= Emergency planning in Wales =

Emergency planning in Wales is carried out in line with the Civil Contingencies Act 2004 however as a result of devolution it is managed with its own ‘welsh flavour.’ For instance there are unique bodies operating in Wales like The Joint Emergency Services Group (JESG) and there is involvement from The Welsh Government.

==Wales Resilience Forum==
The Wales Resilience Forum is the highest level of emergency planning in Wales. It meets three times a year and is chaired by the First Minister.

==Regional Local Resilience Forums==

There are four Local Resilience Forums (LRF) in Wales, based on the areas of the four Welsh Police Areas:
- Dyfed Powys Local Resilience Forum (Dyfed Powys LRF or DPLRF)
- Gwent Local Resilience Forum (Gwent LRF or GLRF)
- North Wales Local Resilience Forum (North Wales LRF or NWLRF)
- South Wales Local Resilience Forum (South Wales LRF or SWLRF)
Each LRF includes the regional emergency services, the principal councils, and local health boards, a number of other government agencies that have responsibilities in the region, such as Public Health Wales and the Health and Safety Executive, and also transport agencies, utility companies, and the military.
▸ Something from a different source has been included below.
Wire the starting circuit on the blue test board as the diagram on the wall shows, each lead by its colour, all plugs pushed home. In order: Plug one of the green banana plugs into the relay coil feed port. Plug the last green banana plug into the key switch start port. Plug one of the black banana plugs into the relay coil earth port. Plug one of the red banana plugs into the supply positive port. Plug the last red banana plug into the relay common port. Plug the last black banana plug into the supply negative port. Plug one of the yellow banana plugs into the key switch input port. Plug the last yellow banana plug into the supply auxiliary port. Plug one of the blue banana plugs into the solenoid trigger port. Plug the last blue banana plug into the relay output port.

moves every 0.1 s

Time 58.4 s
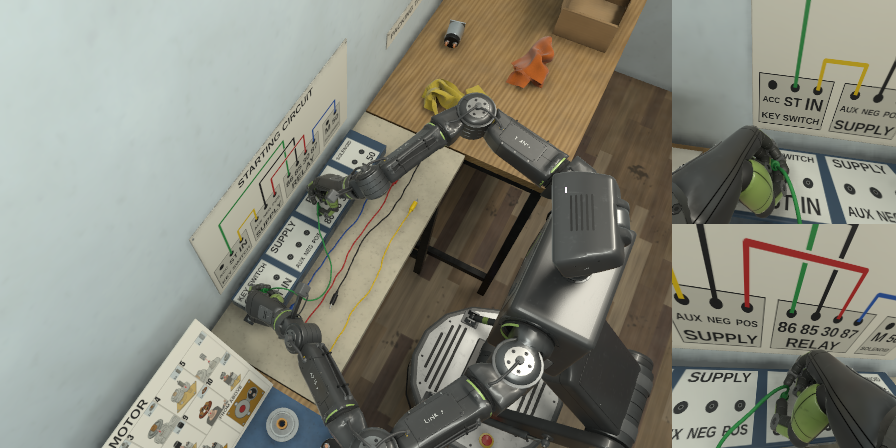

The LRFs were established in 2004, as a requirement of the Civil Contingencies Act 2004, and effectively replaced the regional organisations such as the Gwent Emergency Planning and Liaison Group and the South Wales Emergency Services Liaison Committee that had been operating since 1994.

===Responsibilities===

The Local Resilience Forums are responsible for assessing risks, planning responses, and recovery from a range of incidents that could have a major impact on their areas. Incidents are classified as hazards or threats. Hazards are non-malicious events and typically include:
- Transport accidents
- Severe weather
- Flooding
- Industrial accidents and environmental pollution
- Human health risks
- Animal health risks
- Industrial technical failure
Threats are planned events, such as a terrorist attack, and typically include:
- Attacks using explosives
- Chemical, biological, radiological or nuclear threats
- Electronic attacks affecting utilities and communications

===Legislation===

The Local Regional Forums have specific duties defined by the following legislation:
- Civil Contingencies Act 2004
- The Control of Major Accident Hazard Regulations 1999
- The Pipeline Safety Regulations 1996
- Radiation (Emergency Preparedness & Public Information) Regulations 2001

===Summary and areas of the four Local Resilience Forums===

| Forum | Emergency services | Principal councils | Health organisations | Area |
|---|---|---|---|---|
| Dyfed-Powys | Dyfed-Powys Police; Mid and West Wales Fire & Rescue; Welsh Ambulance Service; | Carmarthenshire; Ceredigion; Pembrokeshire; Powys; | Hywel Dda UHB; Powys Teaching Health Board; | A map of Wales in yellow with a large area in green (about 60%) from the right (east) to the bottom left (south west) |
| Gwent | Gwent Police; South Wales Fire and Rescue; Welsh Ambulance Service; | Blaenau Gwent; Caerphilly; Monmouthshire; Newport; Torfaen; | Aneurin Bevan UHB; | A map of Wales in yellow with a small area in green (about 5%) at the bottom right (south east) |
| North Wales | North Wales Fire and Rescue; North Wales Police; Welsh Ambulance Service; | Anglesey; Conwy; Denbighshire; Flintshire; Gwynedd; Wrexham; | Betsi Cadwaladr UHB; | A map of Wales in yellow with a small area in green (about 25%) at the bottom centre (south) |
| South Wales | Mid and West Wales Fire and Rescue; South Wales Fire and Rescue; South Wales Police; Welsh Ambulance Service; | Bridgend; Cardiff; Merthyr Tydfil; Neath Port Talbot; Rhondda Cynon Taf; Swansea; Vale of Glamorgan; | Cardiff and Vale UHB; Cwm Taf UHB; Abertawe Bro Morgannwg UHB; | A map of Wales in yellow with an area in green (about 10%) at the top (north) |

In addition, a number of other government agencies are also partners of the four Welsh local resilience forums including:
- British Transport Police
- Maritime and Coastguard Agency
- Public Health Wales
- Natural Resources Wales
- The Met Office
- Health and Safety Executive
- and also utility companies, transport agencies, and the military.